As expected, the past 30 years’ infrared radiation values, measured by satellites, have increased in the lower atmosphere whereas infrared radiations escaping towards space have dropped. In parallel and synchronously, global temperatures in the lower atmosphere have risen while in the upper atmosphere they have fallen.
In addition, as the greenhouse effect would predict, it is also observed in the past 20 years that warming at nights and in winters are outpacing warming during days and summers.
Meanwhile, moving on from climate science, Perry seemed to take a swipe at the field of biology as he campaigned on Thursday, telling an elementary-school-age child in New Hampshire that “evolution is a theory that’s out there” but has “got some gaps in it.”

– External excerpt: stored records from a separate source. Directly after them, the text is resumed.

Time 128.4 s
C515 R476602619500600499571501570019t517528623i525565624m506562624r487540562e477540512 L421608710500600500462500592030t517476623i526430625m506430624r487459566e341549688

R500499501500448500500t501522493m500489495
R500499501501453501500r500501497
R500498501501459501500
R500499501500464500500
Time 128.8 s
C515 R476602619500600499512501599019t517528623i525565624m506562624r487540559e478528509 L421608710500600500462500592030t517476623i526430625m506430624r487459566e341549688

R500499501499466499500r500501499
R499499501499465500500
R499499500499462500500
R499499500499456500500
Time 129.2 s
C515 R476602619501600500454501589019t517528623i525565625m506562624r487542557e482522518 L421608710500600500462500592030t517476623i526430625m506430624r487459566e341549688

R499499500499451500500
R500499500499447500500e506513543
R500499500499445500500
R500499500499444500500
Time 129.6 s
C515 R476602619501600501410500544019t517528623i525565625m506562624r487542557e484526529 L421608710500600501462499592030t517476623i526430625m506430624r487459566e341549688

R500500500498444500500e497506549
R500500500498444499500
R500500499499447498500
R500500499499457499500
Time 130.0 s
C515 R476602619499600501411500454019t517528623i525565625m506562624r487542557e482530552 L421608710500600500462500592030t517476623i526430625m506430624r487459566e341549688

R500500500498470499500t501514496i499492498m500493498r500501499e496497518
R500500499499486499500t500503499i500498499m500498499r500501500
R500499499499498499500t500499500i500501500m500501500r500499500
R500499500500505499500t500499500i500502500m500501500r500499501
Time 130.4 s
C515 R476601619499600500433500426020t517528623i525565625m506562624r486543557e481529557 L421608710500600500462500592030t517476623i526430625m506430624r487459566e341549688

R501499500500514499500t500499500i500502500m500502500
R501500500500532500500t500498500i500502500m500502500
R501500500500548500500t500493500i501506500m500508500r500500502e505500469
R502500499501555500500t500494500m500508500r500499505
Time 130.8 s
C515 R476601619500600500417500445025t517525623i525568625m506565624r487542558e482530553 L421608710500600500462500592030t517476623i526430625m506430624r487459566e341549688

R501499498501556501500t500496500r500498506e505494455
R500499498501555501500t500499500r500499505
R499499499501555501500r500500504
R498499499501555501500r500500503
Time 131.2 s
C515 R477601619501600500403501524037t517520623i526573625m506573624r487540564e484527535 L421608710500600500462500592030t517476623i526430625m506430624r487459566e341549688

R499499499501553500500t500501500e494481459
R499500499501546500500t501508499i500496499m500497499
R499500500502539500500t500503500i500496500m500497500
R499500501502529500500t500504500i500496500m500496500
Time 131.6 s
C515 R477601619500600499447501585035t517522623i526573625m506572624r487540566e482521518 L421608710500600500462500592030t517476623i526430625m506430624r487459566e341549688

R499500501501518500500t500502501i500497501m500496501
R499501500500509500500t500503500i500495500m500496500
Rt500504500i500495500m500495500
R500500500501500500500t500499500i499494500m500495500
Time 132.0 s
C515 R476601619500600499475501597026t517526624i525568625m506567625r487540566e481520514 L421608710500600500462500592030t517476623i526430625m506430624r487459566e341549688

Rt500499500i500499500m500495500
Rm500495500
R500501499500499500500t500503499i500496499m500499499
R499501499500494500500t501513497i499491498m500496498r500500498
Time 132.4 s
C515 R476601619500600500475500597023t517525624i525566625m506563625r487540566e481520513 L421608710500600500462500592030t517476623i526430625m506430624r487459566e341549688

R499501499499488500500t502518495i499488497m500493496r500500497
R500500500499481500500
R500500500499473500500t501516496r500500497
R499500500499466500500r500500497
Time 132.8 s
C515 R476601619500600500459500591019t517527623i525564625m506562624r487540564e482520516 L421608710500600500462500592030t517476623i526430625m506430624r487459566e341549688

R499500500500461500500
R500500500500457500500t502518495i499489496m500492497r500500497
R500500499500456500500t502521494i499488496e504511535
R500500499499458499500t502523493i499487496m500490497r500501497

In what was clearly a rejoinder to Perry, Republican presidential hopeful Jon Huntsman, a former Utah governor, issued this message on Twitter: “To be clear. I believe in evolution and trust scientists on global warming. Call me crazy.”
– Bill Dawson
[Disclosure: Gerald North was an editor of the new University of Texas Press book, The Impact of Global Warming on Texas, which was commissioned by the Houston Advanced Research Center, publisher of Texas Climate News. Bill Dawson, editor of TCN, wrote the book’s introduction. Dawson also formerly taught an undergraduate class offered by Rice’s Center for the Study of Environment and Society.]